Mar Infinito é a estreia de Carlos Amaral na realização de uma longa metragem. Após servir como artista de efeitos visuais em vários filmes e séries, e ter realizado três curtas, apresenta agora este sci-fi introspetivo, ainda em exibição em alguns cinemas.
O cinema de género é um pouco mal-amado no nosso país. Temos um ou outro título a cada par de anos, mas nunca tem muito tração. Se o público em geral pouco vê de cinema português, ainda menos quando este não se encaixa num género mais convencional. Para além disso, a ficção científica é talvez dos géneros mais caros, o que torna ainda mais difícil este tipo de filme ser produzido. Este filme, no entanto, prova que não é preciso um orçamento descomunal para criar um filme cativante e interessante dentro do rótulo “sci-fi”.
Melancolia e solidão
Mar Infinito conta a história de Miguel (Nuno Nolasco), um jovem preso num futuro desolado, onde a promessa de uma nova vida em Proxima Centauri deixou a Terra quase deserta. Ele tenta continuamente hackear o sistema de forma a ser selecionado para a viagem, mas sem sucesso. Um dia, conhece Eva (Maria Leite), uma mulher que, assim como ele, se sente deslocada. E é esta relação, que se revela profundamente íntima, que o vai fazer reavaliar o seu lugar no mundo.
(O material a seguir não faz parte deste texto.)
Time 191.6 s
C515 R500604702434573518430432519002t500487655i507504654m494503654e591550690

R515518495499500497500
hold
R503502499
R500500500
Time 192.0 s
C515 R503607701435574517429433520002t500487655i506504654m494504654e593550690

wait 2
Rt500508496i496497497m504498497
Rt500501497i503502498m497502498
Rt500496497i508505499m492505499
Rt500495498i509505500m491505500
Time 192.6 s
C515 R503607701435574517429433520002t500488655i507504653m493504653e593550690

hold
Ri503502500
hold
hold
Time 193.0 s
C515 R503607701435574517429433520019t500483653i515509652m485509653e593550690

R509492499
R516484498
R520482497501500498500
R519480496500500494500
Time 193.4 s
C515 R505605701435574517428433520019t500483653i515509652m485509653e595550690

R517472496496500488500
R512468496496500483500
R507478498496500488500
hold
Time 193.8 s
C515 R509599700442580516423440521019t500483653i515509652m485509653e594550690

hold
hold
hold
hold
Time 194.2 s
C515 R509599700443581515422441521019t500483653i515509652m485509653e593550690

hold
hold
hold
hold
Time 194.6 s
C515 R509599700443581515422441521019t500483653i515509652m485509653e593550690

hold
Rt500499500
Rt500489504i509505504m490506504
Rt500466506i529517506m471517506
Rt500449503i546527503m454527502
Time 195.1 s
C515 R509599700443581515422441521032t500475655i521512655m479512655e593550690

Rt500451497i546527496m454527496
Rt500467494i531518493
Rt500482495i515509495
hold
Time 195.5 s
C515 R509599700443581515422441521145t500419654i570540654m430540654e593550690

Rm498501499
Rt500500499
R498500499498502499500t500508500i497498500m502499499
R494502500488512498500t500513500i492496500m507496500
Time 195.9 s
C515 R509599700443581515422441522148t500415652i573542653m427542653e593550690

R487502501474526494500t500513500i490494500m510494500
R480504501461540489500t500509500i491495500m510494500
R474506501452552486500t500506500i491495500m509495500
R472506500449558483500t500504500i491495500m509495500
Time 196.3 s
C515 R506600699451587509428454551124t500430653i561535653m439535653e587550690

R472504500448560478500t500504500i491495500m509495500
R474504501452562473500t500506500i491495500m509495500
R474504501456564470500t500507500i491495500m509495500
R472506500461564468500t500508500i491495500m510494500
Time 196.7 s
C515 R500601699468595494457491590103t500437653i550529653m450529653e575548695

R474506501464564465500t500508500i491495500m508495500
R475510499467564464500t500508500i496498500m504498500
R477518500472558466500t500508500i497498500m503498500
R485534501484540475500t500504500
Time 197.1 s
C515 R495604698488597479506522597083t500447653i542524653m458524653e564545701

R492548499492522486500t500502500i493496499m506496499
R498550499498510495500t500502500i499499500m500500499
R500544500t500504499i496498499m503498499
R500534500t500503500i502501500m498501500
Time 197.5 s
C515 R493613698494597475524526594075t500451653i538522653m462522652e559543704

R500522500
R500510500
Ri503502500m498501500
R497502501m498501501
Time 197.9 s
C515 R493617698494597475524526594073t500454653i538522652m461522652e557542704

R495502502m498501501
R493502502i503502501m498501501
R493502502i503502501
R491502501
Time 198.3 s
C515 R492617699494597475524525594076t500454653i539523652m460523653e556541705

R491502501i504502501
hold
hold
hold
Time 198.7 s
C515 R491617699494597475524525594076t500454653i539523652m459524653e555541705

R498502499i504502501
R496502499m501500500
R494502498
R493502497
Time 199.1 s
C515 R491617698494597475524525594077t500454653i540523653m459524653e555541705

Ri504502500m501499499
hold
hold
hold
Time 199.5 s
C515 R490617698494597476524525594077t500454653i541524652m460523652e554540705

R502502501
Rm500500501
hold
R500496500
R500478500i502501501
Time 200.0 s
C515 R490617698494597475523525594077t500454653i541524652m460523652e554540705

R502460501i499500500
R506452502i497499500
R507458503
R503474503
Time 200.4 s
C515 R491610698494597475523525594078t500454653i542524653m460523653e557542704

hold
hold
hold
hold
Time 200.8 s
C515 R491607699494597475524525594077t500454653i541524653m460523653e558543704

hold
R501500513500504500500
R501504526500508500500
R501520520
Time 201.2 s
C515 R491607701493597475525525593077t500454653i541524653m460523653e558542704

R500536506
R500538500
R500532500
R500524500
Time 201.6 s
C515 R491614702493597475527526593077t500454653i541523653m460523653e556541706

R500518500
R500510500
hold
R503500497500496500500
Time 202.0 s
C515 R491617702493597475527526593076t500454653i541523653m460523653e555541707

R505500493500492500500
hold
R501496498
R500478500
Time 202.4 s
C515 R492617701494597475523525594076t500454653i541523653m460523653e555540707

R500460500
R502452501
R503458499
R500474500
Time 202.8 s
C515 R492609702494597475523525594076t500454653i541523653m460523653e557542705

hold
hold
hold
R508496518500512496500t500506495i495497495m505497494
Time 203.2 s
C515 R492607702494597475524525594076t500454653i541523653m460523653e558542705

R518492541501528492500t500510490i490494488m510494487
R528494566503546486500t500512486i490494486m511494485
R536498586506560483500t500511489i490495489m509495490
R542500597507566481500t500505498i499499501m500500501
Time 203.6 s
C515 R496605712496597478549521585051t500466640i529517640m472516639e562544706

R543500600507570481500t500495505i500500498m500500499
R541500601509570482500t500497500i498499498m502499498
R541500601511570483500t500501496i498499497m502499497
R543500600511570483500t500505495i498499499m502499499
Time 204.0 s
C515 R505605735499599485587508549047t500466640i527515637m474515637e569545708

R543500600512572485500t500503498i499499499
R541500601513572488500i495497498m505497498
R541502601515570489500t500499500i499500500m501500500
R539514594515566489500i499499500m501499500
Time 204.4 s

Contado assim, até parece simples, mas a verdade é que o filme de Carlos Amaral é tudo menos linear na sua storytelling. Entre sonhos, memórias, analepse e prolepse, o filme envolve-nos numa experiência quase metafísica, menos preocupada em ter uma narrativa sólida, e mais em criar uma atmosfera transcendente. Com efeito, por vezes não é claro o que é sonho ou o que é memória, tal é a abstração que percorre o filme a partir de um certo ponto. Não que isso seja um aspeto (apenas) negativo: é certo que para grande parte do público, o estilo contemplativo e lento deste filme não vai ser do seu agrado. E, verdade seja dita, muitas vezes revejo-me nessa fatia do público. Contudo, considero que neste caso, o filme justifica a sua eventual morosidade, de modo geral.
O lugar do ser no universo
O tom e ritmo do filme transportam-nos para a subjetividade do protagonista, alguém que vê a vida a passar-lhe ao lado e encontra-se num estado isolado. A natureza onírica e vagarosa do filme, assim, faz-nos mergulhar neste mundo e questionar-nos acerca das ideias que propõe. Num aspeto macro, o lugar do individuo no Cosmos (e o lugar do Cosmos no individuo), e num aspeto mais social, abrange esta geração, que não vê grande futuro num mundo cada vez mais afetado pelas alterações climáticas.
Isto é brilhantemente representado pelas belas imagens que recheiam a obra. Começando logo pela sequência inicial, que entrelaça o Homem e o universo, com as bolhas de água a virarem estrelas, e o corpo o cosmos. Os visuais são, sem dúvida, o aspeto mais bem conseguido desta longa-metragem. Conseguem transmitir eficientemente a escala, o sentimento e o simbolismo dos conceitos de forma esteticamente atraente. Da mesma forma, os efeitos visuais são irrepreensíveis, do melhor que já se viu no cinema português.
Em termos estéticos, o filme vai beber de várias fontes. Desde Her de Spike Jonze, a Gattaca de Andrew Niccol, a inspiração é visível em elementos como o vestuário e caraterização (a aparência de Miguel a fazer lembrar o Joaquin Phoenix no filme de Jonze), até ao estilo visual e tom melancólico. Estas referências podem ser, por vezes, demasiado flagrantes, mas, ao longo do tempo, o filme adquire uma identidade própria.
A história perde-se no seu próprio “mar infinito”
Onde o filme mais peca é no último terço. O discurso existencialista, que até então, com algumas exceções, estava intrigante e estimulante, acompanhado por belas imagens, começa a cansar quando a narrativa perde embalo, perdendo-se no meio de sonhos e banalidades filosóficas. Nota-se a falta de um gancho narrativo mais forte, indicando que se calhar o filme funcionaria melhor como uma curta-metragem. No entanto, a componente visual está tão espetacularmente bem conseguida que, por outro lado, merece fazer parte de uma longa no grande ecrã.
E ainda bem que assim é. Se se perde no seu próprio universo em termos de argumento, ao menos fá-lo com grande competência nos outros aspetos. A atuação dos atores nunca é menos que empenhada, notando-se um grande nível de química entre os dois. E o que a história passa, no fundo, é a relação profunda entre estas duas pessoas, que procuram um sentido para a sua vivência quando toda a gente os deixou para trás. Uma alegoria para uma geração, algo que só a ficção científica tem o poder de criar desta forma.